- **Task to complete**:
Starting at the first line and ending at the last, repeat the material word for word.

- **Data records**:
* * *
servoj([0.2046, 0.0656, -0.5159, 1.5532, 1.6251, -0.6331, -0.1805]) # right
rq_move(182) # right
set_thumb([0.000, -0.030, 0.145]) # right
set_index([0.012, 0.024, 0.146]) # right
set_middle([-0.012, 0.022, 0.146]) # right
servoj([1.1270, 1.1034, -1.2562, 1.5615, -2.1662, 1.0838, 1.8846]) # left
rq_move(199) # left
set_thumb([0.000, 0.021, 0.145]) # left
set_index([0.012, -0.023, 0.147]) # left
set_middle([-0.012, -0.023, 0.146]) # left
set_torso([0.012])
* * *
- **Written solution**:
servoj([0.2046, 0.0656, -0.5159, 1.5532, 1.6251, -0.6331, -0.1805]) # right
rq_move(182) # right
set_thumb([0.000, -0.030, 0.145]) # right
set_index([0.012, 0.024, 0.146]) # right
set_middle([-0.012, 0.022, 0.146]) # right
servoj([1.1270, 1.1034, -1.2562, 1.5615, -2.1662, 1.0838, 1.8846]) # left
rq_move(199) # left
set_thumb([0.000, 0.021, 0.145]) # left
set_index([0.012, -0.023, 0.147]) # left
set_middle([-0.012, -0.023, 0.146]) # left
set_torso([0.012])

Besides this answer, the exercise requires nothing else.